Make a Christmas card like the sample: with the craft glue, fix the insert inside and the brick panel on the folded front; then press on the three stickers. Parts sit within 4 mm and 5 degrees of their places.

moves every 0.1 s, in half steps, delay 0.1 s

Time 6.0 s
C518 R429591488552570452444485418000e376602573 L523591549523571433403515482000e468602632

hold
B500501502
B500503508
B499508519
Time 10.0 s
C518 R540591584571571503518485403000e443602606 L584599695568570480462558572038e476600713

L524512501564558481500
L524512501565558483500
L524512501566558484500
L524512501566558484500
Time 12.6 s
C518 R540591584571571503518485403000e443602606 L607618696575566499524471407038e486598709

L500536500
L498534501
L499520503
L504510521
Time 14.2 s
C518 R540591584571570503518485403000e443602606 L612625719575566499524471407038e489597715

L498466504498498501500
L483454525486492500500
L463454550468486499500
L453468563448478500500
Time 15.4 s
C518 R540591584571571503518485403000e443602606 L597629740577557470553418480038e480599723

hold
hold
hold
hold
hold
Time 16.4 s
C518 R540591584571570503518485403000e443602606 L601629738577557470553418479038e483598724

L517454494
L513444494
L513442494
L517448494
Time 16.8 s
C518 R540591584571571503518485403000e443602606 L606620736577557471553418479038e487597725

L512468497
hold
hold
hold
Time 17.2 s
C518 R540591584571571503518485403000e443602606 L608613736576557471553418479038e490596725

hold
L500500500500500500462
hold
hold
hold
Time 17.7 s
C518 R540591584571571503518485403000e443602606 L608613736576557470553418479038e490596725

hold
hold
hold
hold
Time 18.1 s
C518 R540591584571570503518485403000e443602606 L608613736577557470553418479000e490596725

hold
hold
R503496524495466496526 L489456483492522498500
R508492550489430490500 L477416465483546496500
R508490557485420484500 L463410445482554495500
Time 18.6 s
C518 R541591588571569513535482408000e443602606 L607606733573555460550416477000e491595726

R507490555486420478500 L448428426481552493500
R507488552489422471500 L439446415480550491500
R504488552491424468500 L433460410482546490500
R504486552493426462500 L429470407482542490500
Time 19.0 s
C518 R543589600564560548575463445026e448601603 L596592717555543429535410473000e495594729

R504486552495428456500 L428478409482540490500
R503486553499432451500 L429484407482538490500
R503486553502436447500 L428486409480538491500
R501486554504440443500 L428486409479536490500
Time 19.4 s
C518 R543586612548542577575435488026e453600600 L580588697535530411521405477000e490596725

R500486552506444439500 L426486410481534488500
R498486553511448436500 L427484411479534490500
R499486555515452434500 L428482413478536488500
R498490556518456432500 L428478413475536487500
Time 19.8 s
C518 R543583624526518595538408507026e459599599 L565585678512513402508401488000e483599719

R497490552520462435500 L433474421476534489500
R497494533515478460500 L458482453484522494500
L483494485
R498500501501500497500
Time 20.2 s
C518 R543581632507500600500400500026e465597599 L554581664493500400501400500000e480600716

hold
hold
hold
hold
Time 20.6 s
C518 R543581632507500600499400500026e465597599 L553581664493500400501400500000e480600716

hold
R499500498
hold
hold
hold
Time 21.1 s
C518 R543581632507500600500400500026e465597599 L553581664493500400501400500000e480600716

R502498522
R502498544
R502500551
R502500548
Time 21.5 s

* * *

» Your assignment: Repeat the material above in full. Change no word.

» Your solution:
Make a Christmas card like the sample: with the craft glue, fix the insert inside and the brick panel on the folded front; then press on the three stickers. Parts sit within 4 mm and 5 degrees of their places.

moves every 0.1 s, in half steps, delay 0.1 s

Time 6.0 s
C518 R429591488552570452444485418000e376602573 L523591549523571433403515482000e468602632

hold
B500501502
B500503508
B499508519
Time 10.0 s
C518 R540591584571571503518485403000e443602606 L584599695568570480462558572038e476600713

L524512501564558481500
L524512501565558483500
L524512501566558484500
L524512501566558484500
Time 12.6 s
C518 R540591584571571503518485403000e443602606 L607618696575566499524471407038e486598709

L500536500
L498534501
L499520503
L504510521
Time 14.2 s
C518 R540591584571570503518485403000e443602606 L612625719575566499524471407038e489597715

L498466504498498501500
L483454525486492500500
L463454550468486499500
L453468563448478500500
Time 15.4 s
C518 R540591584571571503518485403000e443602606 L597629740577557470553418480038e480599723

hold
hold
hold
hold
hold
Time 16.4 s
C518 R540591584571570503518485403000e443602606 L601629738577557470553418479038e483598724

L517454494
L513444494
L513442494
L517448494
Time 16.8 s
C518 R540591584571571503518485403000e443602606 L606620736577557471553418479038e487597725

L512468497
hold
hold
hold
Time 17.2 s
C518 R540591584571571503518485403000e443602606 L608613736576557471553418479038e490596725

hold
L500500500500500500462
hold
hold
hold
Time 17.7 s
C518 R540591584571571503518485403000e443602606 L608613736576557470553418479038e490596725

hold
hold
hold
hold
Time 18.1 s
C518 R540591584571570503518485403000e443602606 L608613736577557470553418479000e490596725

hold
hold
R503496524495466496526 L489456483492522498500
R508492550489430490500 L477416465483546496500
R508490557485420484500 L463410445482554495500
Time 18.6 s
C518 R541591588571569513535482408000e443602606 L607606733573555460550416477000e491595726

R507490555486420478500 L448428426481552493500
R507488552489422471500 L439446415480550491500
R504488552491424468500 L433460410482546490500
R504486552493426462500 L429470407482542490500
Time 19.0 s
C518 R543589600564560548575463445026e448601603 L596592717555543429535410473000e495594729

R504486552495428456500 L428478409482540490500
R503486553499432451500 L429484407482538490500
R503486553502436447500 L428486409480538491500
R501486554504440443500 L428486409479536490500
Time 19.4 s
C518 R543586612548542577575435488026e453600600 L580588697535530411521405477000e490596725

R500486552506444439500 L426486410481534488500
R498486553511448436500 L427484411479534490500
R499486555515452434500 L428482413478536488500
R498490556518456432500 L428478413475536487500
Time 19.8 s
C518 R543583624526518595538408507026e459599599 L565585678512513402508401488000e483599719

R497490552520462435500 L433474421476534489500
R497494533515478460500 L458482453484522494500
L483494485
R498500501501500497500
Time 20.2 s
C518 R543581632507500600500400500026e465597599 L554581664493500400501400500000e480600716

hold
hold
hold
hold
Time 20.6 s
C518 R543581632507500600499400500026e465597599 L553581664493500400501400500000e480600716

hold
R499500498
hold
hold
hold
Time 21.1 s
C518 R543581632507500600500400500026e465597599 L553581664493500400501400500000e480600716

R502498522
R502498544
R502500551
R502500548
Time 21.5 s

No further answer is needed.